Still, I’m not an academic and a lot of theoretical discussion is over my head. I was curious how others interpreted the ideas of base and superstructure in the context of animal liberation. So I set out to interview various relevant thinkers on the subject. I’m incredibly grateful to everyone who took the time to answer my questions. While I don’t agree with all of the arguments made here, I hope the different perspectives will spark further discussion of what I believe to be an important topic.

Marco Maurizi has taught Philosophy and History at the Lombardo Radice Institute and has held seminars in Modern and Contemporary Philosophy at the University of Rome Tor Vergata. His research develops a materialist critique of nature, focusing on the historical and social conditions of domination and the human–animal relationship. His book Beyond Nature: Animal Liberation, Marxism, and Critical Theory has contributed to the international debate on Marxism and anti-speciesism, and his works have been translated into several languages.

“If we take the base/superstructure relation seriously, then animal exploitation cannot be understood primarily as an ethical failure or a cultural residue, but as structurally embedded in the mode of production,” Maurizi said. “The use of animals is not an accidental feature of capitalism (or pre-capitalist class societies), but part of the material organization of labor, food systems, and value extraction. This has two main consequences.”

First, Maurizi didn’t believe animal liberation could be achieved by ethical argument or individual consumer choices alone. He thought these might have some impact, but this would always be limited so long as the economic base remained the same. Despite minor and precarious cultural shifts, animals would continue to be exploited, because conditions of the system required it.

“Second, strategy must therefore prioritize interventions at the level of the material organization of production,” Maurizi said. “This does not mean waiting for a total systemic rupture, but it does mean orienting struggles toward transforming the economic structures that sustain animal exploitation. For example, this implies confronting industrial agriculture as a system of labor exploitation and ecological destruction, linking animal liberation to struggles over land use, food systems, and workers’ control, and challenging the commodification of living beings as such.”

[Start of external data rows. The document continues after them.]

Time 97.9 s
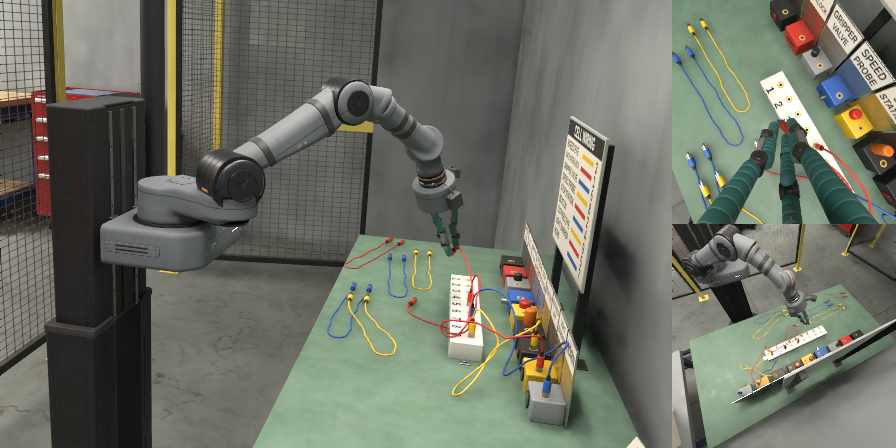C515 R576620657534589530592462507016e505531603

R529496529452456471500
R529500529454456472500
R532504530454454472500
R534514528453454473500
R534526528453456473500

Therefore, he argued animal liberation should be seen as part of a wider socialist transformation, not as a movement disconnected from others. Otherwise, Maurizi thought animal activists risked engaging in ‘ethical idealism,’ which would allow the base of society to remain unchanged and accomplish little.

“At the same time, the base/superstructure relation should not be read in a mechanically deterministic way,” he said. “Superstructural struggles (ideological, cultural, legal) can play a real role in destabilizing the existing order, especially when they articulate contradictions already present in the base, for instance the ecological unsustainability of animal agriculture. The key is that these........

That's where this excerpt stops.